High R-Value Structures
With increasing demand for high performance housing in Australia people are seeking R-values that exceed the limit to which a 90mm stud cavity can facilitate (maximum R2.5 – R2.7 glasswool). The increasing uptake of passive house and/or utilisation of passive house concepts is driving people to find ways of increasing the insulation levels above the R2.7 threshold. It is not uncommon that the first option is to include a layer of foam over the studs when seeking system R-values up to or in excess of R4.0 (ISO 6946). Traditional types of foam include; extruded polystyrene (XPS), expanded polystyrene (EPS) and polyisocyanurate (PIR) which have relative high levels of water vapour resistance. They also commonly come faced with foil backing for a variety of reasons which means they are as close as you will get to a perfect vapour barrier. Figure 1 below shows the relative vapour permeance of insulation types with no foil facing.

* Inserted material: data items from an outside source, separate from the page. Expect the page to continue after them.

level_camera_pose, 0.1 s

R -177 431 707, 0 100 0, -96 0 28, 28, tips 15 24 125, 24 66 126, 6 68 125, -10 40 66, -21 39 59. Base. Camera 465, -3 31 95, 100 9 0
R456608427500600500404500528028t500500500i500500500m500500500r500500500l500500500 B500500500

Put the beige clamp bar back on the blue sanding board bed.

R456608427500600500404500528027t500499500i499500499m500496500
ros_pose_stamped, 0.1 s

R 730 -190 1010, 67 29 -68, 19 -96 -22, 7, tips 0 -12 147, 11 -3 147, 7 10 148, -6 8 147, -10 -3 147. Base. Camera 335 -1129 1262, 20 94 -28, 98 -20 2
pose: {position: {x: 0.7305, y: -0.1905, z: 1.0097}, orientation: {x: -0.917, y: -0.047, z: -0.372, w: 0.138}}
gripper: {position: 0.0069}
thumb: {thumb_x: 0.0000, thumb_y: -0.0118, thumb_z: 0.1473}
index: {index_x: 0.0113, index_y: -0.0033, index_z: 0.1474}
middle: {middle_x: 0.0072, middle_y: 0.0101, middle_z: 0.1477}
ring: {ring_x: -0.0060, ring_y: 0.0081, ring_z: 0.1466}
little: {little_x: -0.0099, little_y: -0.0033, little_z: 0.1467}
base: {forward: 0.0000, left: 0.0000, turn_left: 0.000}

It is important to understand the relative vapour permeance of these insulation types you are selecting in the wall and roof assemblies. The other important factor is how much fibrous insulation you are using in relation to the R-value of the foam sheathing. As a general rule, vapour impermeable foam (any foam) on the outside of the studs should be twice as much as the fibrous insulation included in the stud bay, this is known as the 1/3 : 2/3 rule. So, if we had R2.7 glass wool in the stud bays then we need R5.4 foam on the outside of the studs (Total R8.1 insulation assembly) which is probably overkill in nearly all circumstances. Or more simply, the vapour barrier (inside surface of the foam) should be as close to the inside of the insulated system as possible so the surface remains warm.
This said, I don’t ever endorse rules of thumb as they often lead to perverse unforeseen outcomes and are as blunt an instrument as the BCA. As we move to highly tuned performance housing we need to rely more upon engineering calculations rather than guestimations. It may be ok to guess using a rule of thumb as a first pass but this must be checked using Hygrothermal analysis (WUFI®).

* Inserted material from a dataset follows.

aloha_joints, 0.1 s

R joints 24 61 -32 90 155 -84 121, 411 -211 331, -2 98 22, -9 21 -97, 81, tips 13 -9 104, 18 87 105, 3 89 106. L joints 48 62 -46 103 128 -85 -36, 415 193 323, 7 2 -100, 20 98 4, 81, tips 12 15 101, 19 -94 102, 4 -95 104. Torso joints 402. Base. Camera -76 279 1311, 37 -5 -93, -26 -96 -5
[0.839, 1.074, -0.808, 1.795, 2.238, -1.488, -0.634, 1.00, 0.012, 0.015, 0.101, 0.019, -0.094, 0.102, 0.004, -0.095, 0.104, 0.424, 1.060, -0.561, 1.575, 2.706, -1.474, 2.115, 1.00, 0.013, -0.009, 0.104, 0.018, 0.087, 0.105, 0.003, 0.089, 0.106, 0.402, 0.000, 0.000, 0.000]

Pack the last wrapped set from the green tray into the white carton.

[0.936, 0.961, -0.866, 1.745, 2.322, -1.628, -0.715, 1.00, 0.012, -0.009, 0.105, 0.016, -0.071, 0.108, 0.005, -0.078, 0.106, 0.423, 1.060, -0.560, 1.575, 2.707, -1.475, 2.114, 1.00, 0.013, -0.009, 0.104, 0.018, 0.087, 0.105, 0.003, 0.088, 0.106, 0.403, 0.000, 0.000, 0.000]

Or alternatively, we utilise tried and tested systems which have large drying capacity through vapour permeance. In the U.S they refer to this as a vapour open assembly. These are the most forgiving for workmanship errors and any incidental moisture ingress from exterior (weather) or inside (water vapour) can escape bi-directionally from the assembly. Figure two shows some typical assemblies and outlines the pro and cons of each.
The Durability Faux Pas
This system is often the default “go to” system when trying to increase the R-value of systems and eliminate thermal bridging. The readily available products leads us to the most economical solution of a mineral fibre product fully filling the stud bays then top up the R-Value with foam sheathing (usually foil faced). The issue here is that the relative skinny amount of external foam compared to the fibrous (highly permeable) insulation means that you can easily end up with a similar situation in winter as a single layer foil membrane. Condensation and/or high humidity conditions on the backside of the foam with associated mould or wood rot.
Tweaking the Norm – 4 x 2 framing
As a preferred option a 4 x 2 framing system can have additional external battens with fibrous insulation between to cover the studs. This transforms the linear stud thermal bridges into point bridges. Additional sheathing provides bracing and rigid wind barriers for enhanced durability; managing wind actions on the membrane and tapes delivering fully functional weatherisation in the drained cavity.
Fully Continuous Insulation
Rigid fibrous insulation with sufficient compressive strength can be used over the structure to provide fully continuous insulation. This thermal conductivity is slightly less than dense glasswool meaning the wood fibre will need to be about 50% thicker than the glasswool. Technically an excellent solution, also gives you deeper window reveals and a gargantuan feel if you like that sort of thing.
The Structural Beast
Simply make the framing bigger to accommodate more insulation. The labour and construction processes are the same as BAU. With 140mm timber studs there will be increased conduction through the studs but accounting for this will still achieve R4.0 (ISO 6946). Just don’t use steel studs! That’s a different story. Additional sheathing provides bracing and rigid wind barriers for enhanced durability; managing wind actions on the membrane and tapes delivering fully functional weatherisation in the drained cavity.